We were just arriving back to the house after leaving the hospital when I could see Blanket running excitedly down the driveway. I opened the car door and he zei "I want to see Carter!" I zei while whispering "you can see him when we get inside but; u have to calm down and be quiet because he’s sleeping!" Dad and Kate walked inside behind me while I carried Carter in his car seat.

As I picked Carter up out of his car zitplaats, stoel he started to cry. I was freaked out door this because I don't really know how to figure out what he needs yet. Dad came over and took him from me. I zei "I don't know what he needs!" Dad asked as his eyes widened "well; are u ready to learn how to change a diaper?" I zei "I might as well learn how to now!" Dad zei "I'll talk u through it!"

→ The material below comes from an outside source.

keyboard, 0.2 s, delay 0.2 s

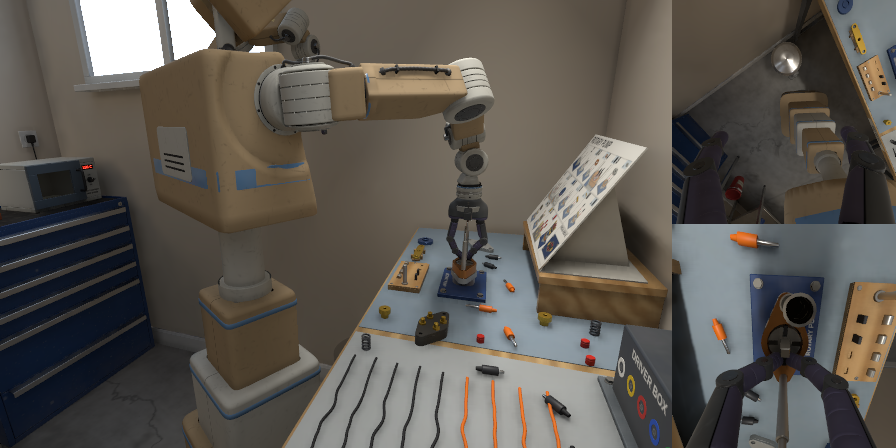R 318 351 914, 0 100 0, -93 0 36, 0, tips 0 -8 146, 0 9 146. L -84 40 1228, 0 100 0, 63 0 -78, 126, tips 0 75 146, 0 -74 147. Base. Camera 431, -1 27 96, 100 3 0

Kate put a blanket down on the divan, bank and I laid Carter on it. Dad zei "you don't have to clean him up with the wipes for 15 minuten AJ; oh my gosh!" I zei "I just want to make sure I'm doing it right dad! Would u rather I not be so meticulous about it?" He zei "I like that u want to be thorough but; you've got to go a little bit faster of he might –! I asked "he might what?" Dad and Kate looked down and zei "do that!" I looked to see what they were talking about and jumped up. I zei "ewww u didn't tell me that he would pee on me!" Dad zei while laughing along with Kate "we tried to but u wouldn't listen!" I shouted all the way from the bathroom where I made an attempt to save my overhemd, shirt "that's so disgusting; it's not funny u guys!" Kate zei "just so u know; everything about babies and toddlers is disgusting; something is always going everywhere of all over you… Welcome to motherhood AJ!" Dad zei "he only got a little bit on you! Just wait till it's 2 in the morning one of these times and u have to take a douche because of that!"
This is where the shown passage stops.